第60章 赤地千里(1/2)
崇禎三年,三月,陕西。
天不降雨,已经是第七个月了。
去岁秋旱,冬无雪,今春又是滴雨未下。
陕北的黄土地乾裂得像龟壳,一道道裂缝纵横交错,深可没腕。
风一吹,细土飞扬,遮天蔽日。
远远望去,天地间一片昏黄,像是老天爷在这片土地上撒了一把无尽的骨灰。
延安府的官道上,一个瘦骨嶙峋的老汉拄著根枯树枝,一步一步地往前挪。
他叫刘老四,是保安县的农户。
去年秋粮颗粒无收,冬麦又没种下去——地太干,种子撒下去,连芽都发不出来。
家里的存粮吃完了,树皮啃完了,连观音土都挖不著了。
老伴上个月饿死了,儿媳妇带著孙子逃荒去了,儿子跟著一群饥民往南走,说是去西安府找活路,至今杳无音信。
刘老四不知道自己要去哪儿。
他只知道,留在村里是等死。
走出去,也许还能多活几天。
官道两旁,倒伏著饿殍。
有的已经风乾成皮包骨头的骷髏,眼眶深陷,嘴唇乾缩,露出白森森的牙齿,像是在无声地吶喊;
有的还新鲜些,身上裹著破烂的棉絮。
刘老四从他们身边走过,脚步不停,眼神麻木。
他见得太多了。

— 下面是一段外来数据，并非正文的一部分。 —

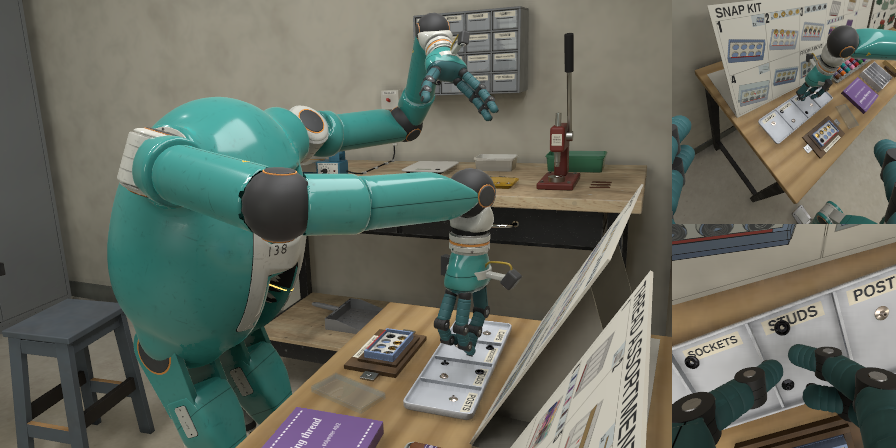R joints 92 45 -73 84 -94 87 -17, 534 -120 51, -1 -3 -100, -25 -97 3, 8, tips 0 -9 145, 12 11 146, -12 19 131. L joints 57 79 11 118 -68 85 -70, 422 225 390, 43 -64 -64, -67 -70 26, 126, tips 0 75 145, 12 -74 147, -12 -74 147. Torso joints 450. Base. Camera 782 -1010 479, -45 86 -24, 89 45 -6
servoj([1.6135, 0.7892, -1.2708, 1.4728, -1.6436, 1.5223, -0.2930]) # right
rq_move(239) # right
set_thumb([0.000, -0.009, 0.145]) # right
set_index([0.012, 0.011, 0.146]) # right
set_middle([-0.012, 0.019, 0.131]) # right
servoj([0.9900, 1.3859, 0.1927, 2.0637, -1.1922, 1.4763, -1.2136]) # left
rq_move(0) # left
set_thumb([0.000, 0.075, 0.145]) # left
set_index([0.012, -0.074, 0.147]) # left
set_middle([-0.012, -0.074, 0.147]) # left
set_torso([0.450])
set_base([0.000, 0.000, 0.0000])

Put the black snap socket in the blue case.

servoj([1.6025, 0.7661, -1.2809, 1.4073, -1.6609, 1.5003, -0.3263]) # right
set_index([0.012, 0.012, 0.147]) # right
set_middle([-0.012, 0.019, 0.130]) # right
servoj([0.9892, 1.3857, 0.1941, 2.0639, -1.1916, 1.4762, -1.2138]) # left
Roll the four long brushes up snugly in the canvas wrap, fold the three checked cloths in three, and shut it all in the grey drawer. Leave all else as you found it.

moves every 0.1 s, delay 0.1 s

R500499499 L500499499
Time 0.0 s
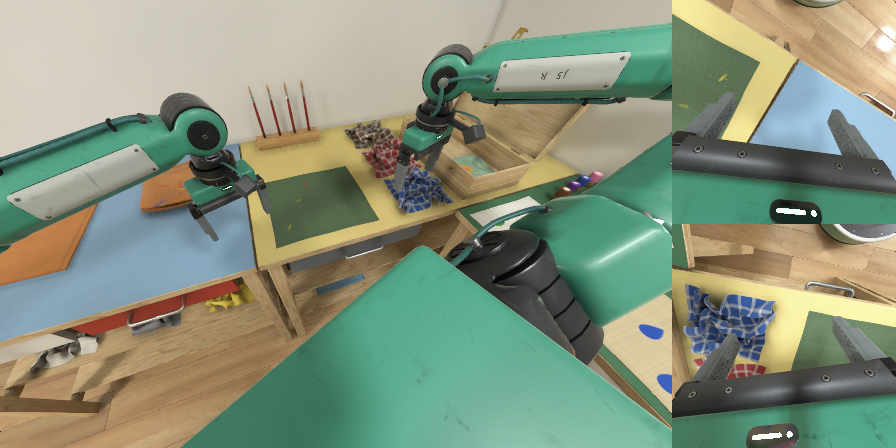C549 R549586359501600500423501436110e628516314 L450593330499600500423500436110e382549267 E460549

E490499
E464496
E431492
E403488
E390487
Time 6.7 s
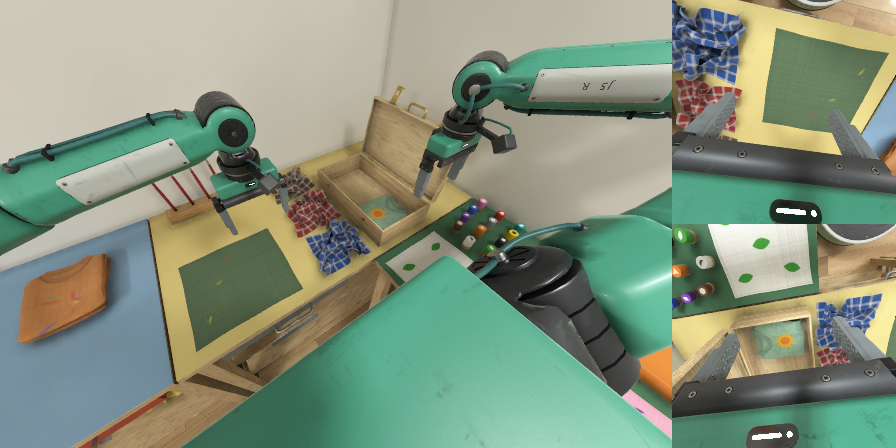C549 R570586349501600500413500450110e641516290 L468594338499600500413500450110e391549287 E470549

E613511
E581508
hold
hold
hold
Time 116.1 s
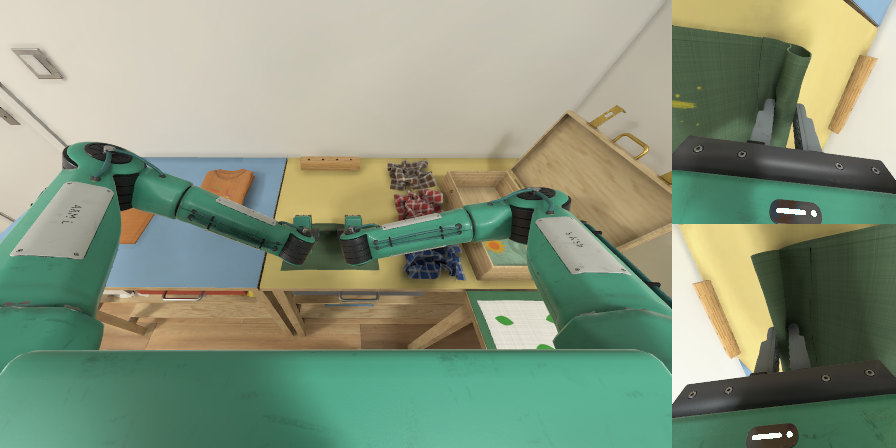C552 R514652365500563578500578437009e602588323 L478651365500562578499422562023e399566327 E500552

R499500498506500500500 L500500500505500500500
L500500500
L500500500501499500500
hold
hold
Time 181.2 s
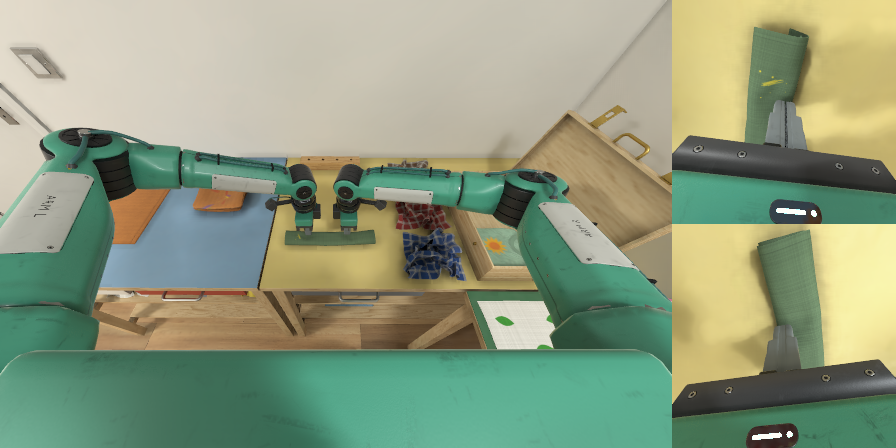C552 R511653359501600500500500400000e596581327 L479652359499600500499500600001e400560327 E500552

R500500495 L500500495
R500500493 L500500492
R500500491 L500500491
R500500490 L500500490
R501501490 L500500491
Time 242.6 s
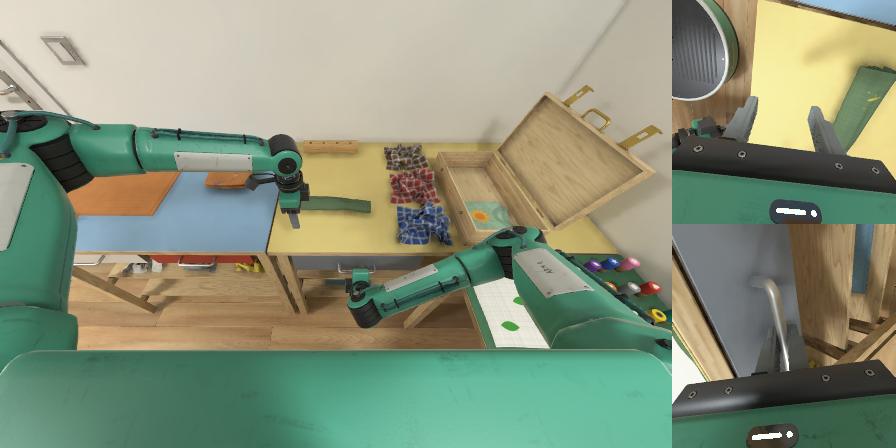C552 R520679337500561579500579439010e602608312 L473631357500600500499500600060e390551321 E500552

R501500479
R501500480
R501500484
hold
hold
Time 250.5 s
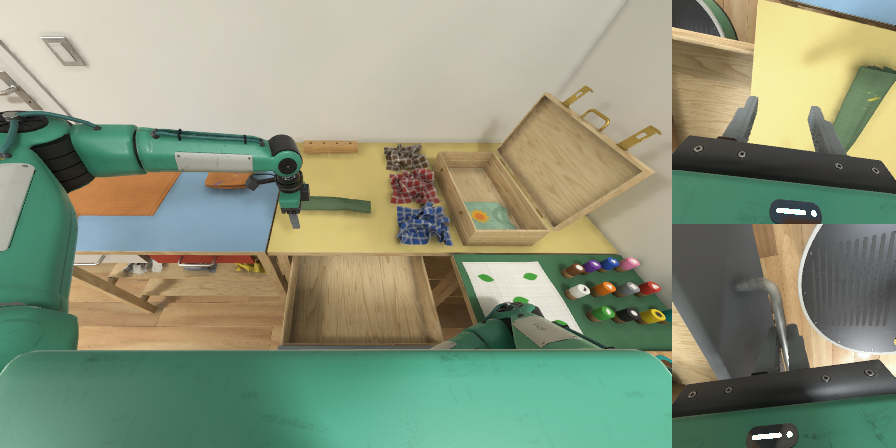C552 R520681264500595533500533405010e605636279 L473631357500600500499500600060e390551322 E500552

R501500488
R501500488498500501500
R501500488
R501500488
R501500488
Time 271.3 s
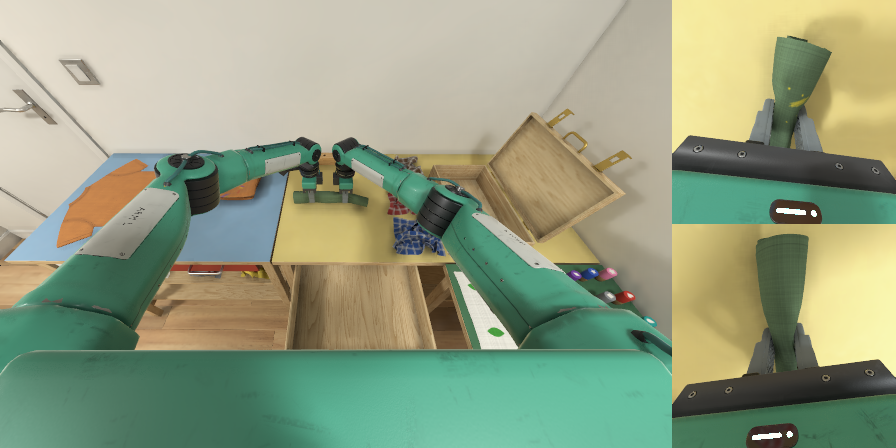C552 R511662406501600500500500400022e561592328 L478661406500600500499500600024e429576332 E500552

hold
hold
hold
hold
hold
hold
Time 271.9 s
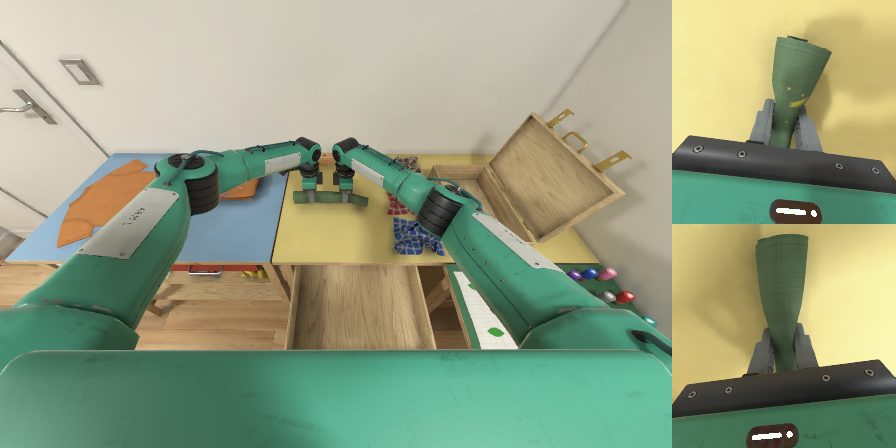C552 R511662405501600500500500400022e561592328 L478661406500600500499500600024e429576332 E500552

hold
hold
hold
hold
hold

多到心里那根弦已经断了,再也感觉不到恐惧,感觉不到悲伤,只剩下一个念头——往前走,找到吃的。
前方官道旁,有一棵老榆树。
树干上被人剥去了大半的皮,露出白惨惨的木质部。
树下蹲著几个人,围成一圈,正用石头砸著什么。
刘老四走近了些,看清了——他们在砸榆树皮。
把那层粗糙的外皮砸掉,露出里面那层相对柔软的韧皮,然后撕下来,塞进嘴里,用力地嚼。
那东西嚼不烂,只能勉强咽下去,填一填火烧火燎的胃。
“老哥,来一块?”一个中年汉子从自己正在砸的那块树皮上,费力地撕扯下边缘的一小片,约莫有半根手指大小,递了过来。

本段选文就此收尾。